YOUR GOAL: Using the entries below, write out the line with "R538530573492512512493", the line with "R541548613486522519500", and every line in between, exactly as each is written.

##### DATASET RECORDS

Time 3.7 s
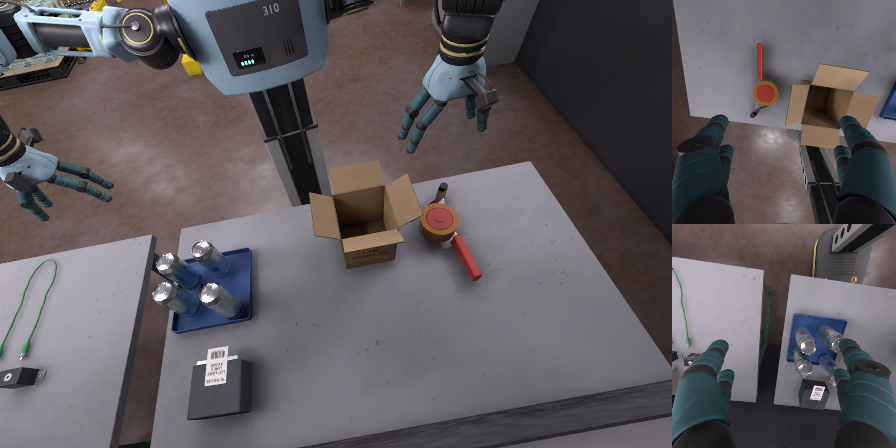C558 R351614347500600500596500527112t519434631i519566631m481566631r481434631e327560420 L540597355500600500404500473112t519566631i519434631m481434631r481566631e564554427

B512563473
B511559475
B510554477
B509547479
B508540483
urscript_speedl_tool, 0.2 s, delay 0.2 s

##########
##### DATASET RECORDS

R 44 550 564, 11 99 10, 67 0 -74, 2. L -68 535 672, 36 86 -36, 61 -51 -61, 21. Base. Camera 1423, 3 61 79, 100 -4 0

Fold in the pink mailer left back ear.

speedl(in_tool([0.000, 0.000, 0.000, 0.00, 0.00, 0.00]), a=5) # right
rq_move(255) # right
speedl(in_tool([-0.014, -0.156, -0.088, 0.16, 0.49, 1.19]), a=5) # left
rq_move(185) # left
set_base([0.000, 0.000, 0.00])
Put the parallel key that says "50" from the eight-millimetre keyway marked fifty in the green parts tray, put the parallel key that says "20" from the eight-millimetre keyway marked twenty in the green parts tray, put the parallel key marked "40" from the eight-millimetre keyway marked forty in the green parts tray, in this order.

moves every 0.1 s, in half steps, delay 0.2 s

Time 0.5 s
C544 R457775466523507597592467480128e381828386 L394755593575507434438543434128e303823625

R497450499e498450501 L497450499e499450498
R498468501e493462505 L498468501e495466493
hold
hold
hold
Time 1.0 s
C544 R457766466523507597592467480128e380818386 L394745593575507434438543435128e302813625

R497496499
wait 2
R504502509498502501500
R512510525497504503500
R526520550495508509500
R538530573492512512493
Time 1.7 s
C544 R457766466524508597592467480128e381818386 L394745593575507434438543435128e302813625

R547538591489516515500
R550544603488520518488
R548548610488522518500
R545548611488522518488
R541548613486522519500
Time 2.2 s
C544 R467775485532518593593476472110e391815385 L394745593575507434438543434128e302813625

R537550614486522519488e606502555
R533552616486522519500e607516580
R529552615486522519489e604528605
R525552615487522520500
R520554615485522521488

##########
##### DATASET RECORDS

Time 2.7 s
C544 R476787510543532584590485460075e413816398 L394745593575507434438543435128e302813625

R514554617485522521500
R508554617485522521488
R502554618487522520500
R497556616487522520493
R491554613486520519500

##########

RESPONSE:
R538530573492512512493
Time 1.7 s
C544 R457766466524508597592467480128e381818386 L394745593575507434438543435128e302813625

R547538591489516515500
R550544603488520518488
R548548610488522518500
R545548611488522518488
R541548613486522519500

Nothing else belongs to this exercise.